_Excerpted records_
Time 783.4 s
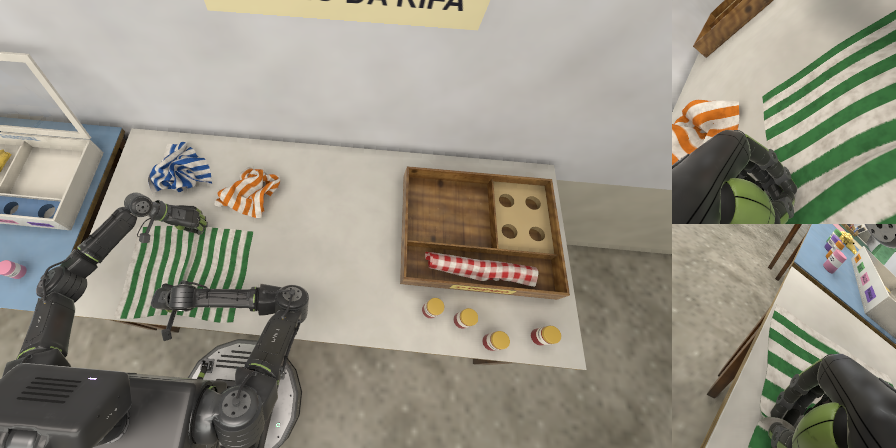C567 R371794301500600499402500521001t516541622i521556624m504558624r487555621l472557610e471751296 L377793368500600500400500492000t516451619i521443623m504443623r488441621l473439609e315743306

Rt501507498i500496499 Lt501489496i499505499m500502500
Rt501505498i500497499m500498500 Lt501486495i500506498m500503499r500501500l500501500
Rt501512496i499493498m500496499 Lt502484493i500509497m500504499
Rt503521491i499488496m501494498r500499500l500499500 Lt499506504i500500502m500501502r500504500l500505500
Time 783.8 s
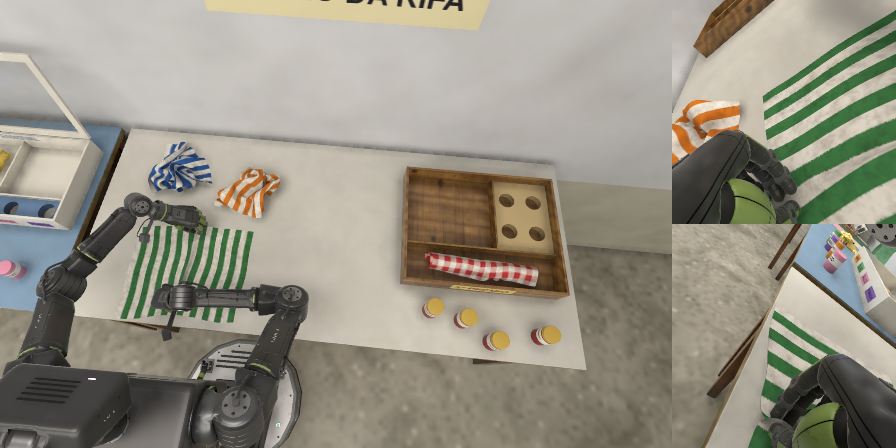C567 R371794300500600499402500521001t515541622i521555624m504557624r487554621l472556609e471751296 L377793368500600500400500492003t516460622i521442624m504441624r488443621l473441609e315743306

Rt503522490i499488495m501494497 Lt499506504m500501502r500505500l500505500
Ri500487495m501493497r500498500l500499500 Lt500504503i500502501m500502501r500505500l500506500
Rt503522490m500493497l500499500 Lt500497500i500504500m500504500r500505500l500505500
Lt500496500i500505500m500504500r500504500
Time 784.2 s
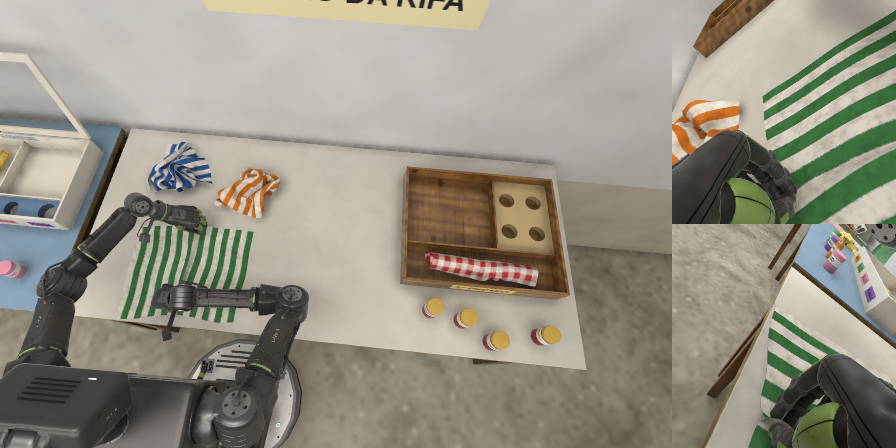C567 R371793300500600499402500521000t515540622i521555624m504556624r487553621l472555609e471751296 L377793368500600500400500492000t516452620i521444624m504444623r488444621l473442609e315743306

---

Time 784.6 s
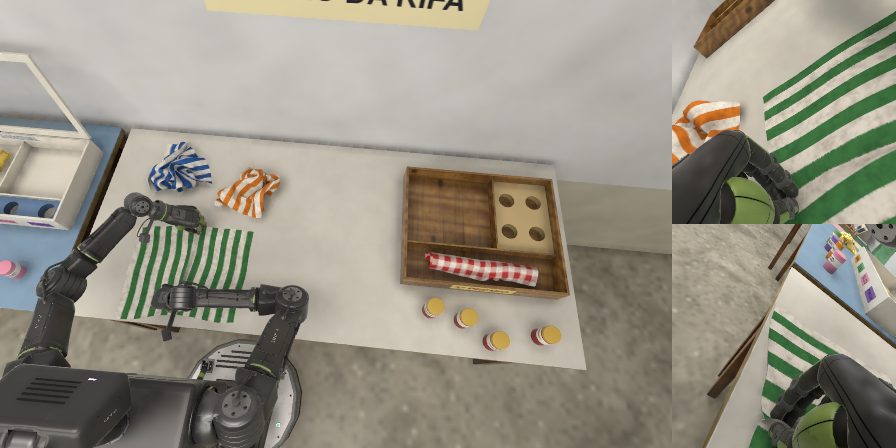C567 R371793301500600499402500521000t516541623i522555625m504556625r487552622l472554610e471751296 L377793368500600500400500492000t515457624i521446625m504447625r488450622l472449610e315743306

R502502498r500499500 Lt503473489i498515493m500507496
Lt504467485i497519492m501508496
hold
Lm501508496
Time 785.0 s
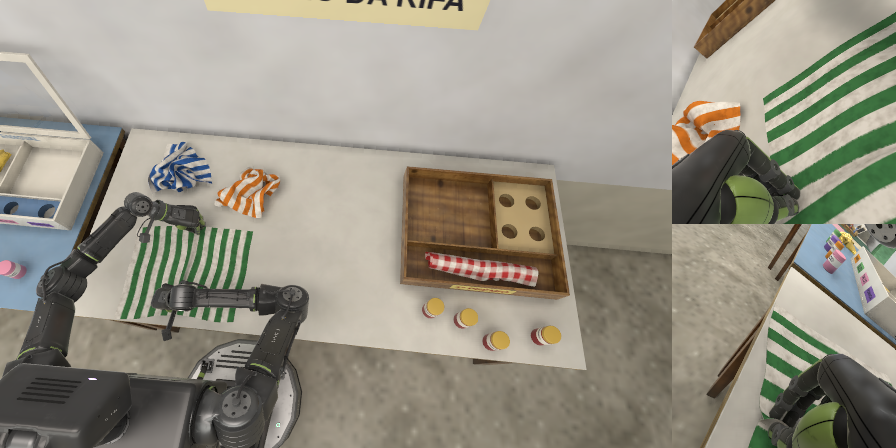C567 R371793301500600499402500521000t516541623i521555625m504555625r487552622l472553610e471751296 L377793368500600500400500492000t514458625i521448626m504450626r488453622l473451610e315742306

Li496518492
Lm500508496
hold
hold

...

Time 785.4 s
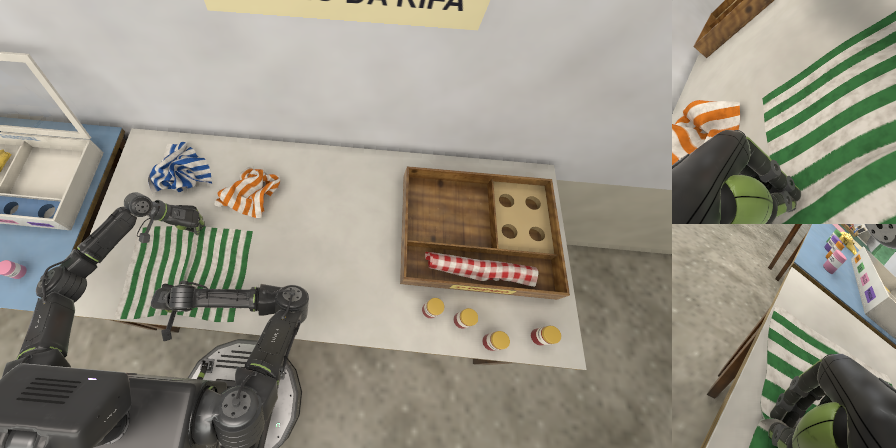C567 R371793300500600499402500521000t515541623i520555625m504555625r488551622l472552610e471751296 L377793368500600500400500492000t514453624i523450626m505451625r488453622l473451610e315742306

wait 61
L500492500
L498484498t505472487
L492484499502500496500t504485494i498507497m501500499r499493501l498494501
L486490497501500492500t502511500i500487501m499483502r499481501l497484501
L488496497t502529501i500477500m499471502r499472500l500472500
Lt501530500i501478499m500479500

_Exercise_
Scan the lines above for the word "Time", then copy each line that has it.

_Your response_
Time 783.4 s
Time 783.8 s
Time 784.2 s
Time 784.6 s
Time 785.0 s
Time 785.4 s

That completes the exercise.